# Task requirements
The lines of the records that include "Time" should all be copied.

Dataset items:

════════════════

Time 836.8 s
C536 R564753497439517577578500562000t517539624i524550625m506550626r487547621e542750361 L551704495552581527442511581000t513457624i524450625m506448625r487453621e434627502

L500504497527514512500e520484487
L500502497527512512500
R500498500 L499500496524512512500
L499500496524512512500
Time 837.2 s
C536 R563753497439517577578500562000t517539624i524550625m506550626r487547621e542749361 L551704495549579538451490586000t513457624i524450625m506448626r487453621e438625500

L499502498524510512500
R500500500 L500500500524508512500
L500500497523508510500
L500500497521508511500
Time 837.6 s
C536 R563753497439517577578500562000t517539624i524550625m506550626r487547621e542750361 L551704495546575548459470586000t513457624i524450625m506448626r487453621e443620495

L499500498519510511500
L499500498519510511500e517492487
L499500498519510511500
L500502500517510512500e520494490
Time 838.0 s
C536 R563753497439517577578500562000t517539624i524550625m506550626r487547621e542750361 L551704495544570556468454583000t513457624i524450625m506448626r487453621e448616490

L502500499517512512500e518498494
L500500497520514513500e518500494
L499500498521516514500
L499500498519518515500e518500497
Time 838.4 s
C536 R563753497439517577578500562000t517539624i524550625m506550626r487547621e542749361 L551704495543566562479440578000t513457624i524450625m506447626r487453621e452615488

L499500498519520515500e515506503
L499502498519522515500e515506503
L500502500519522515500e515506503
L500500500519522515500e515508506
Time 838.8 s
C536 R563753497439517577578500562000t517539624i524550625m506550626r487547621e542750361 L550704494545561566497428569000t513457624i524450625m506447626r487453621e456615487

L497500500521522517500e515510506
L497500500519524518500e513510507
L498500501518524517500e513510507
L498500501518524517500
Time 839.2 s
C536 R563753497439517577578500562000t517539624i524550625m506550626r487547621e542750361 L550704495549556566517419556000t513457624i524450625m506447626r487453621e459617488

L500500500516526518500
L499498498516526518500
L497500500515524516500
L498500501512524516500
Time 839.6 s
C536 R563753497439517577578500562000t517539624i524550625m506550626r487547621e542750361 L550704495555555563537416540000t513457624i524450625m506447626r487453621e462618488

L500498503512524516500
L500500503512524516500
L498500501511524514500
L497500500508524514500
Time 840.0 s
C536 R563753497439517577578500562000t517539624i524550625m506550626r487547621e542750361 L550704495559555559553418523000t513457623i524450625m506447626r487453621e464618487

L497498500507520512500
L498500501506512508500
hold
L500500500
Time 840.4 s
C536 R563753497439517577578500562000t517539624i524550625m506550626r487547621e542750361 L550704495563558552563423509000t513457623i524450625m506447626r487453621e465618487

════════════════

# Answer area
Time 836.8 s
Time 837.2 s
Time 837.6 s
Time 838.0 s
Time 838.4 s
Time 838.8 s
Time 839.2 s
Time 839.6 s
Time 840.0 s
Time 840.4 s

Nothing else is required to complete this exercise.